Michael: “Let’s start with: ‘Really pay attention – that’s what listening is all about’. Do explain that to us.”

Evelyn: “Listening is the thing that glues us all together and I do feel that listening has to start from within. It’s nothing mysterious or zenlike, it’s not attached to religion or anything like that – it’s simply a function that we are all able to do. We all have access to it, and the opportunity. I feel in order to slow our bodies down a bit, we have to pay attention. That’s what listening is. When I glue one note to another note, when I play music, that’s what listening is.”

Evelyn on...

Carving a unique path: “I wanted to be a solo percussionist; this did not exist on a full-time basis. So that was completely about listening to my gut instinct… How do I imagine the repertoire that doesn’t even exist yet in order to sustain this career?”

Rejection: “If [the Royal Academy of Music] refuses me for [my deafness] as opposed to the ability to perform, and to understand, and love the art of creating sound, then we have to think very, very hard about the people you do actually accept.”

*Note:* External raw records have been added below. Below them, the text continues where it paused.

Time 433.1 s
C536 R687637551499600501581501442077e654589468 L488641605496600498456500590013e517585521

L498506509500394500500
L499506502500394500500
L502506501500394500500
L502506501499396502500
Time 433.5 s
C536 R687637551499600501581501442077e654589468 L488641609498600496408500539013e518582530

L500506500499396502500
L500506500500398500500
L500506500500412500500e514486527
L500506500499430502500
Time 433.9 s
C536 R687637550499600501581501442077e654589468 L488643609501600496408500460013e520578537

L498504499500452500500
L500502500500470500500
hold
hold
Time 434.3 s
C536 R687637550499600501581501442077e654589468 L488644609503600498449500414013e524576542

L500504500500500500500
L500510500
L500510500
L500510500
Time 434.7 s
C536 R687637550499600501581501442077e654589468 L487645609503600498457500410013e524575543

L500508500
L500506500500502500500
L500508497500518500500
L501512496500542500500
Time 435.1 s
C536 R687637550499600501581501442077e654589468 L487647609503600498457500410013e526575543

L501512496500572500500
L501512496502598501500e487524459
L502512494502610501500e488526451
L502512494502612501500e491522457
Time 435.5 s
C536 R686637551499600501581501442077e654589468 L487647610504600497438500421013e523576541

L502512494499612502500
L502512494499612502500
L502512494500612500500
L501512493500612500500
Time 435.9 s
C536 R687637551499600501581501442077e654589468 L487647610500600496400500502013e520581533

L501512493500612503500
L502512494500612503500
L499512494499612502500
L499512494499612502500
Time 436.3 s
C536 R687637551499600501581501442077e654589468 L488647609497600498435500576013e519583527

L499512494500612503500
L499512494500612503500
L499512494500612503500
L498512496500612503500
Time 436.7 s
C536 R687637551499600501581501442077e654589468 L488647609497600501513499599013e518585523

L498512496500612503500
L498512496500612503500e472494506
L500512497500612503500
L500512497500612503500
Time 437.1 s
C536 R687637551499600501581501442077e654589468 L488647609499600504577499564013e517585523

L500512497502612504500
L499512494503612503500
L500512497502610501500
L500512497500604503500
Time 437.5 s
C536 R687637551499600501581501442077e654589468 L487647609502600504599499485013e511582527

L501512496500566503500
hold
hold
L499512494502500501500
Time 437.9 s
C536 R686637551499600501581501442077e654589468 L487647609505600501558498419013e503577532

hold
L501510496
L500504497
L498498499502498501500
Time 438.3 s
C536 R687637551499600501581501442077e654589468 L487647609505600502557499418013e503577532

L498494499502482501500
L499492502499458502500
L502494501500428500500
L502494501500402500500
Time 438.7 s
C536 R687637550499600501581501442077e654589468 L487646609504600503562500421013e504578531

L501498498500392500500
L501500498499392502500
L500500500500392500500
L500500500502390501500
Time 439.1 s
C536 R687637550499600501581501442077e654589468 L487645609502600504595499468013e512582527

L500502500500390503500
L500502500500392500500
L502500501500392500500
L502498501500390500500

Career longevity: “It takes time, discovery and curiosity; it takes all the ups and downs to give you that experience and resilience. With listening you’re always trying to engage with a story – we all have a story to tell.”

The importance of detail: “When I began to lose my hearing, I found myself really paying attention to minute detail that didn’t necessarily create sound; someone’s face, how their eyes moved, what the mouth was doing, the hand gestures and so on.”

Evelyn’s Lockdown List

What are you watching? Past videos of the great Jazz drummer Jack DeJohnette.

Who is your biggest inspiration? My dad, because it was what he didn’t say that was important.

Best tip for life? Listen to yourself.